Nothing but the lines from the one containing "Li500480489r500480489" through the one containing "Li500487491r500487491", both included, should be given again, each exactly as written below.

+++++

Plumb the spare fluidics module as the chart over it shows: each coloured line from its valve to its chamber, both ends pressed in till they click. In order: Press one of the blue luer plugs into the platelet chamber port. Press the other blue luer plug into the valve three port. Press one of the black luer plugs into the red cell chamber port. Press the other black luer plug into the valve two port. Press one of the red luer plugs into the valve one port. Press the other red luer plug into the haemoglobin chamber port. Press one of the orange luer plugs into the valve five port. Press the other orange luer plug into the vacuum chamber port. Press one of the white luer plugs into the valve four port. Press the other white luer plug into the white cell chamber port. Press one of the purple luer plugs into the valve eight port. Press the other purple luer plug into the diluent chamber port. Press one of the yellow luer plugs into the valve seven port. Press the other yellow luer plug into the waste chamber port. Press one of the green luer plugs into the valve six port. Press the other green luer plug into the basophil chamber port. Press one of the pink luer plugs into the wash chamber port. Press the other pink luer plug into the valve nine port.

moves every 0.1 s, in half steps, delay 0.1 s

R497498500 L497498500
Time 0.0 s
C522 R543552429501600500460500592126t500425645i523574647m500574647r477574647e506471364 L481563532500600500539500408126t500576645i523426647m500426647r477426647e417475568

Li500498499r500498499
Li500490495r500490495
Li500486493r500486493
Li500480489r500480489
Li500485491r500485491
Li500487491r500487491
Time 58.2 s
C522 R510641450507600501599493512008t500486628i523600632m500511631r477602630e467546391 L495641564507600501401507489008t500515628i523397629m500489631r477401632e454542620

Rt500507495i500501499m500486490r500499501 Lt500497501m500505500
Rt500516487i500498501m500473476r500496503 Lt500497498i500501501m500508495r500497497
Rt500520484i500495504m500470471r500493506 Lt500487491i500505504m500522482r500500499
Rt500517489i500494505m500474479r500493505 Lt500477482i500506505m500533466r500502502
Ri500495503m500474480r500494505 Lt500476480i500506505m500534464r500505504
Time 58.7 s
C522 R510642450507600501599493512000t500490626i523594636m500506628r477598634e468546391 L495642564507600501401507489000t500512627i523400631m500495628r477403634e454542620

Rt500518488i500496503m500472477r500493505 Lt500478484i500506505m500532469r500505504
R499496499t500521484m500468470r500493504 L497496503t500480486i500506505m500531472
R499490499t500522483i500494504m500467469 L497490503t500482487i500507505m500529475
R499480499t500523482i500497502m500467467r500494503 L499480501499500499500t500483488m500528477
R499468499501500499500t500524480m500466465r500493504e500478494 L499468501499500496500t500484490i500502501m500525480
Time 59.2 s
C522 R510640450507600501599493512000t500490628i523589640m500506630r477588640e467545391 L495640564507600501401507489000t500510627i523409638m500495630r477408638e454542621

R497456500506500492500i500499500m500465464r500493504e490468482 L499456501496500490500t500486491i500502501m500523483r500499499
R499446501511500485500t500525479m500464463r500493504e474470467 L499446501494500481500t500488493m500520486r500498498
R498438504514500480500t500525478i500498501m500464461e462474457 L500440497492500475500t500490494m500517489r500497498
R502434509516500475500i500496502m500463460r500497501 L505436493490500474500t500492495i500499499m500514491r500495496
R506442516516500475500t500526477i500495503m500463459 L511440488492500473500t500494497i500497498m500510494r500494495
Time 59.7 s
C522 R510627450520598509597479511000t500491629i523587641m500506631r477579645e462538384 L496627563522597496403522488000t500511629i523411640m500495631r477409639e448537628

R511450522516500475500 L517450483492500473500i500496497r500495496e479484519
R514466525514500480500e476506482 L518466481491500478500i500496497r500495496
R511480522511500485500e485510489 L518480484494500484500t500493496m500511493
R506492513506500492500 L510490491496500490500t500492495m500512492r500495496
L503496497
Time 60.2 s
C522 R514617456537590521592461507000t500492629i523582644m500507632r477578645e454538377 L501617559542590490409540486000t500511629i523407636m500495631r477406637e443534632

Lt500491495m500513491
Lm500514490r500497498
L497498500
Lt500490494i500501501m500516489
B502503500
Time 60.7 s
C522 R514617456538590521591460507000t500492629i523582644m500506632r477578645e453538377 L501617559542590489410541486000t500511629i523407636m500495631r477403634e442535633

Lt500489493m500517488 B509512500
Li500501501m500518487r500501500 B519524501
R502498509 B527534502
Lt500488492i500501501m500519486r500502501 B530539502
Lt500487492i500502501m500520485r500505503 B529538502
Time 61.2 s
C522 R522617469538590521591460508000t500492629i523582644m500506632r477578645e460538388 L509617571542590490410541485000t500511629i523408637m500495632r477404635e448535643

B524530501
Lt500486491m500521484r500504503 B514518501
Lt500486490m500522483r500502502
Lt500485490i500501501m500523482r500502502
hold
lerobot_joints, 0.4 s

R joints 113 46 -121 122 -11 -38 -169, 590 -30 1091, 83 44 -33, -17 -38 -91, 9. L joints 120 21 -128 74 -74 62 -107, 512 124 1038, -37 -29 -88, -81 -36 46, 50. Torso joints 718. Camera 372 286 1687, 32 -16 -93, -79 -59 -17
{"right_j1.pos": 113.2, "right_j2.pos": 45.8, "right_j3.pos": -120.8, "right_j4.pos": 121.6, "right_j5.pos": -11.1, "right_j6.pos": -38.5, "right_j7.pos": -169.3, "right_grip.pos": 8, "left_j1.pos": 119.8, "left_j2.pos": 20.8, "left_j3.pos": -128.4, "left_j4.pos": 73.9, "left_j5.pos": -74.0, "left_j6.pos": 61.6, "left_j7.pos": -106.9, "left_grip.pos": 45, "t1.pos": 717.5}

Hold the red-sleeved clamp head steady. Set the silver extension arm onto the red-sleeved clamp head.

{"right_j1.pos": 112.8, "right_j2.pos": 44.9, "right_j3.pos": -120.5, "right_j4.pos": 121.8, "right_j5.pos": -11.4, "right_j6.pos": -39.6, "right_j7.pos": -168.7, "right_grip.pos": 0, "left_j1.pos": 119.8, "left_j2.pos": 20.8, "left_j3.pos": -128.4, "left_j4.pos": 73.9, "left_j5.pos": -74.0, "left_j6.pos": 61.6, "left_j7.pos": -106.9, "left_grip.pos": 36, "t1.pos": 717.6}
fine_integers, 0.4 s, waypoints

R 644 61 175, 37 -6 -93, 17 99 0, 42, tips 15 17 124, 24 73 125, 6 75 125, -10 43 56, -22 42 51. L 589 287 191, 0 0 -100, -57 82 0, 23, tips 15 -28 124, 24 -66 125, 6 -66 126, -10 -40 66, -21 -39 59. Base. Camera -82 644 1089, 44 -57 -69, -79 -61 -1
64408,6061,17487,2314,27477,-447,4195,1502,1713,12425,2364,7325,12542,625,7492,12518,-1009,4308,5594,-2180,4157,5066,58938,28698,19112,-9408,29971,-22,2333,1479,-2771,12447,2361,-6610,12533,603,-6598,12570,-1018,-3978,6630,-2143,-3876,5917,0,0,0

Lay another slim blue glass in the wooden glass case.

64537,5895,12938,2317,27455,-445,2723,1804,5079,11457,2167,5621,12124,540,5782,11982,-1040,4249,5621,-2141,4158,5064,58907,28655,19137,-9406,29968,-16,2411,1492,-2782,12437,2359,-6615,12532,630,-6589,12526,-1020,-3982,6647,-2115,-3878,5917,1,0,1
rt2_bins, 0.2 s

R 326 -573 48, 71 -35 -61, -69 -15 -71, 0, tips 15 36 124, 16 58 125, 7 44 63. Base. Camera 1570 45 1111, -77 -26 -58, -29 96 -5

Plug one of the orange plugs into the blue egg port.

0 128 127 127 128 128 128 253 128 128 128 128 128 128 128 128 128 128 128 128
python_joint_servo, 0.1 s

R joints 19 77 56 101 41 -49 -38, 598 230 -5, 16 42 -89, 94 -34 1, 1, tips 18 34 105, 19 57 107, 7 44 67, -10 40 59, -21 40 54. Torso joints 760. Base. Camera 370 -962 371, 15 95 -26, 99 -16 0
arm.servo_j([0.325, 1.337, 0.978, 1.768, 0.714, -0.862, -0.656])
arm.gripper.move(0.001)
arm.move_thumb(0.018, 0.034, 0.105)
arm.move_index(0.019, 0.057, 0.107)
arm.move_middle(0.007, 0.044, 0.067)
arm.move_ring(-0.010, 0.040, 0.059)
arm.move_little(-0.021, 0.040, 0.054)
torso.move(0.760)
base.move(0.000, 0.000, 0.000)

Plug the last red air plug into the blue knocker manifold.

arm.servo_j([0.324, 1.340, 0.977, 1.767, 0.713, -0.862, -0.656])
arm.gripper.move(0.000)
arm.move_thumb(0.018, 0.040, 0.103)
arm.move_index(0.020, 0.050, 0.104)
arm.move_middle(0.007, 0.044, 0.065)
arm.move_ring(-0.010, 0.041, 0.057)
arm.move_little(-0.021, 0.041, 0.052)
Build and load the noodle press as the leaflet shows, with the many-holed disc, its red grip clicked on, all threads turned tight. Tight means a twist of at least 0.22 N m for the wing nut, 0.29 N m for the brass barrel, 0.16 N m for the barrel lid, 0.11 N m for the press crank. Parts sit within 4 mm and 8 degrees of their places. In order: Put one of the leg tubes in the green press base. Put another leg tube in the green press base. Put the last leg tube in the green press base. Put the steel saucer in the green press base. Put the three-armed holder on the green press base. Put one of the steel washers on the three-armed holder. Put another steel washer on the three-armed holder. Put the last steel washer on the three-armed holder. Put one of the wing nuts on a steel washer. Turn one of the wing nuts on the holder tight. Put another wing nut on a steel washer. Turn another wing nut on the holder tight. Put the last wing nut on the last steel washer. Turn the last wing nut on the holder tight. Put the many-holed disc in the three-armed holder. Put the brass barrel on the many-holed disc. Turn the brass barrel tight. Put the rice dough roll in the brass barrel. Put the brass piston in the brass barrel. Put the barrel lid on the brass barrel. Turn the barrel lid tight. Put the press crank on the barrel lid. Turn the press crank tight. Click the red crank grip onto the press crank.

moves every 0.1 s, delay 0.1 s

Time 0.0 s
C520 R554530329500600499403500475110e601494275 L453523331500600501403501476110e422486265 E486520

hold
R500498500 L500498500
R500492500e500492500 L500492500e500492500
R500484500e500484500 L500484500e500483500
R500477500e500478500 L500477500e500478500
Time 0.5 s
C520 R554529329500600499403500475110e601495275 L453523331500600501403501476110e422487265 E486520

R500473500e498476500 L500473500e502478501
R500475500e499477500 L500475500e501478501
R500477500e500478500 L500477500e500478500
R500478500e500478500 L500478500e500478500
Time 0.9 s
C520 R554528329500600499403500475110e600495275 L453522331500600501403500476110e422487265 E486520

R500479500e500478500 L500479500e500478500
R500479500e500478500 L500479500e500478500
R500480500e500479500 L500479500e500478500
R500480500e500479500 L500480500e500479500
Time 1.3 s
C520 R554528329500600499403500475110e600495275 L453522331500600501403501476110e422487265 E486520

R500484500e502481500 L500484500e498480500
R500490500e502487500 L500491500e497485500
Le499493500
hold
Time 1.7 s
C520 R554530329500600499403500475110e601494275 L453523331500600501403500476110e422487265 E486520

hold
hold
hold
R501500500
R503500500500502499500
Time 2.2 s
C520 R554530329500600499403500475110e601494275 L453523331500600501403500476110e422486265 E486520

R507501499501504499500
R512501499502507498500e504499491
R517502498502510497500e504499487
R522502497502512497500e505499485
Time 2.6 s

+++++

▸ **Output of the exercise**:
Li500480489r500480489
Li500485491r500485491
Li500487491r500487491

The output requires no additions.